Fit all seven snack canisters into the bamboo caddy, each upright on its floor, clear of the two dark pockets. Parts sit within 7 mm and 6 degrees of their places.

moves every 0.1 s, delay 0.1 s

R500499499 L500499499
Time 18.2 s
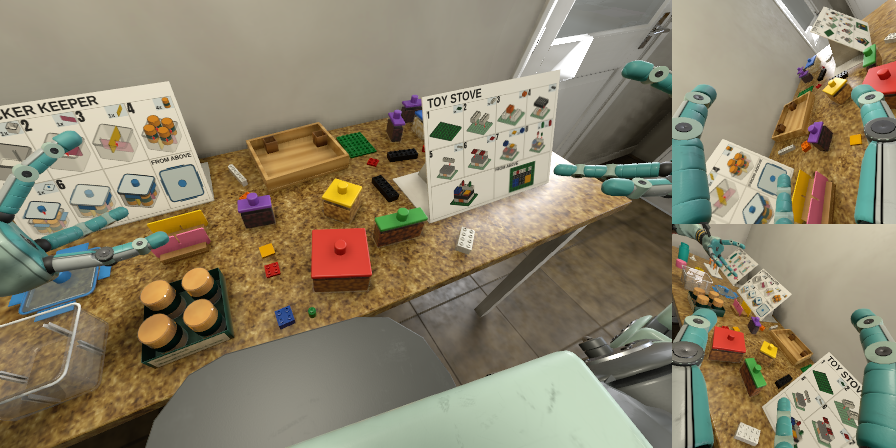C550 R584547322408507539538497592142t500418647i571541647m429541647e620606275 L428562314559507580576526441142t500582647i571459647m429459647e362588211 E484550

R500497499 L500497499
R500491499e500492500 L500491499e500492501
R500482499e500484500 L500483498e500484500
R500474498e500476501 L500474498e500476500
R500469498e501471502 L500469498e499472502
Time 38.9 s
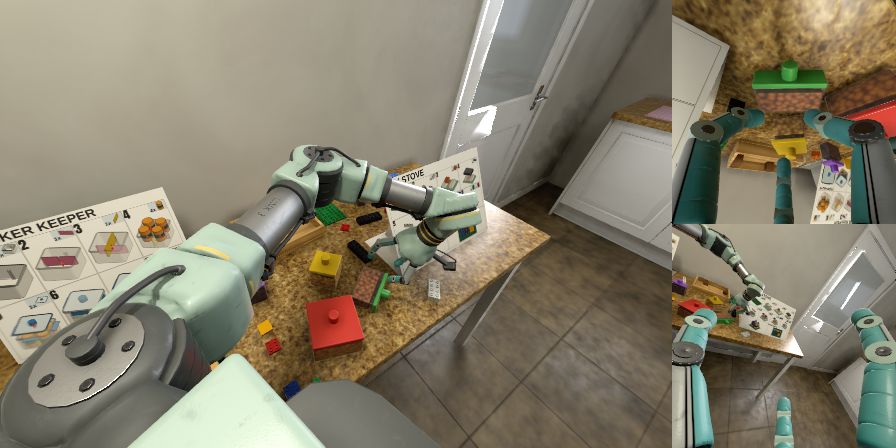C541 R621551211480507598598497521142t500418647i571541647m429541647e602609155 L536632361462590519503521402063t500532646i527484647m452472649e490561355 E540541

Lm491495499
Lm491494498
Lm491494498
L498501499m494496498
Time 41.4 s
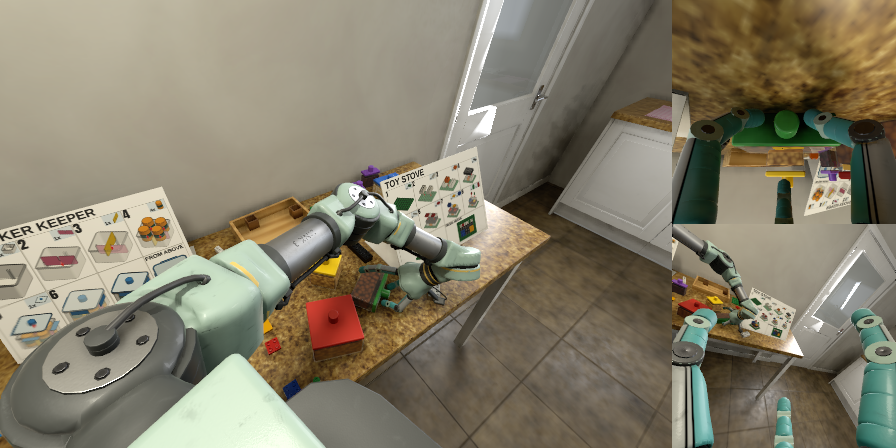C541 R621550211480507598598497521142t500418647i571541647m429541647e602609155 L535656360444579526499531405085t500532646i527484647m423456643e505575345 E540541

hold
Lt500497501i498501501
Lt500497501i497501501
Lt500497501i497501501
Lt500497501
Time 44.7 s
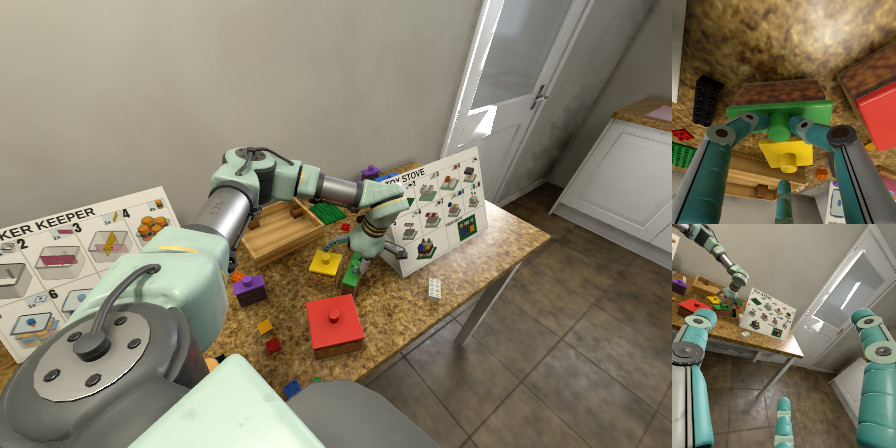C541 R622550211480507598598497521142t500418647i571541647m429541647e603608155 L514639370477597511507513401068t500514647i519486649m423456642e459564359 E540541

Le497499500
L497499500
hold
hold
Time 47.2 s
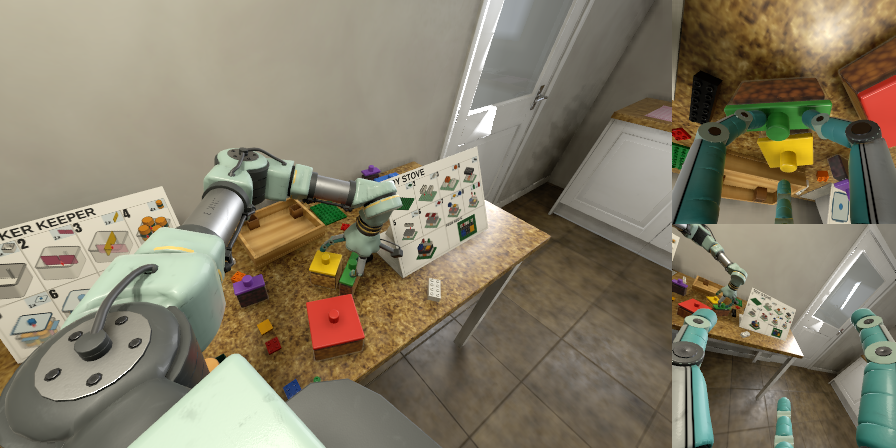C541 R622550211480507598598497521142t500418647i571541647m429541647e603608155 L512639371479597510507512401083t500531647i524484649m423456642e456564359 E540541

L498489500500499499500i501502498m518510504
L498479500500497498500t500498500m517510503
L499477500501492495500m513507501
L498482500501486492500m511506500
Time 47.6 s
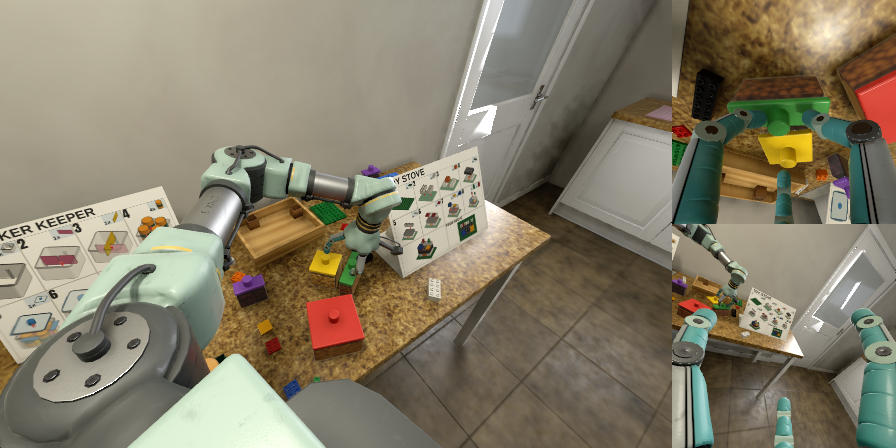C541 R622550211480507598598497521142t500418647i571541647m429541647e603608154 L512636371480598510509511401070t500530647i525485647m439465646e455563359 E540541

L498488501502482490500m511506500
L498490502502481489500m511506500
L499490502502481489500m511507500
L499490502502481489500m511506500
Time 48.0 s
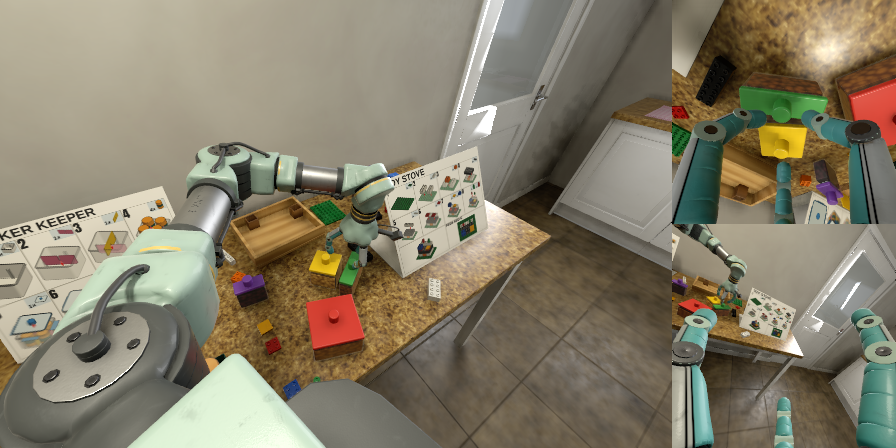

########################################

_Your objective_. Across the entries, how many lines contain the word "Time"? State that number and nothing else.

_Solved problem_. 7